I was too immature to understand her. From my point of view, she was in her mid-twenties and had plenty of time to breed. I had taken it for granted that for her sex was a business transaction, or a way of spending time with her superiors. It hadn’t occurred to me to think about children. As far as I was concerned I was still recovering from my childhood, and thought you might as well call adults recovering children.
She went on, “The other day I thought: he only likes me because I’m silly, a kind of entertainment. Why would a man want that from a woman? Why were you with me?”
“It never occurred to me not to be with you. We always had a nice time.”
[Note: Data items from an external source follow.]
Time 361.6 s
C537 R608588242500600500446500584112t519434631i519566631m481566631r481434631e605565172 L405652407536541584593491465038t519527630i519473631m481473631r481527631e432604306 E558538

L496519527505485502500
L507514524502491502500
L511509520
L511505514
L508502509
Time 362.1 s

“Except you never loved me. You’ve been in love with Ajita all this time. You can’t accept she’s gone,” she said. “Don’t you understand the simplest things? Me, the woman, wants to be wanted-wanted more than other women! Without that there’s nothing. You think we’re friends?”
“Aren’t we?”
“I have been in love with you.”
I apologised and I listened to her; at least I knew how to do that. But I sickened her, and my restlessness caused her to banish me. None of this pleased me. She’d wanted me to give her a baby but had no thought for what I wanted. Indeed, so little had I impressed my desire on her that I appeared to be hardly in the equation.
I wasn’t doing well. Two relationships and two murders. I was on the way to becoming a serial killer. Karen had been an attempted treatment for the hurt I’d suffered with Ajita, which had made me phobic of romantic proximity. But I discovered that just because you don’t love a woman it doesn’t follow that she can’t hurt you, that you won’t suffer, particularly if you hurt her. Yet it was still a loss, and all losses, even when there are gains, leave their traces, reminding you of other losses, and all must be mourned, always incompletely.
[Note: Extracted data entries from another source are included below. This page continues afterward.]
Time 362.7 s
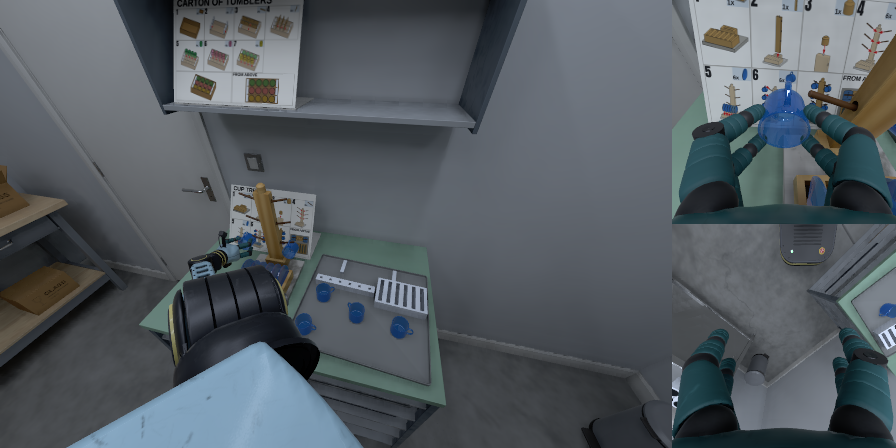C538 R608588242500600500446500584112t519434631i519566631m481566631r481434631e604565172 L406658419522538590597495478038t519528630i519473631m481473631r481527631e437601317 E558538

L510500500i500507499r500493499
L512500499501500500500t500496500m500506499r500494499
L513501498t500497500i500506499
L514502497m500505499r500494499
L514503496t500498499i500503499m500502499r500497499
After the split, I had wanted to remain friends with her, but for a long time we were rarely in touch. She began a relationship with, and later married, a TV producer who was envious of me, but we never entirely fell out.
“Wakey-wakey,” Karen was saying to me. “We’re nearly there.” We had been driving for miles through narrow lanes; at last we turned onto a rough, unmade road. “I’ve got a feeling,” she said, “one of us is going to get laid this weekend.”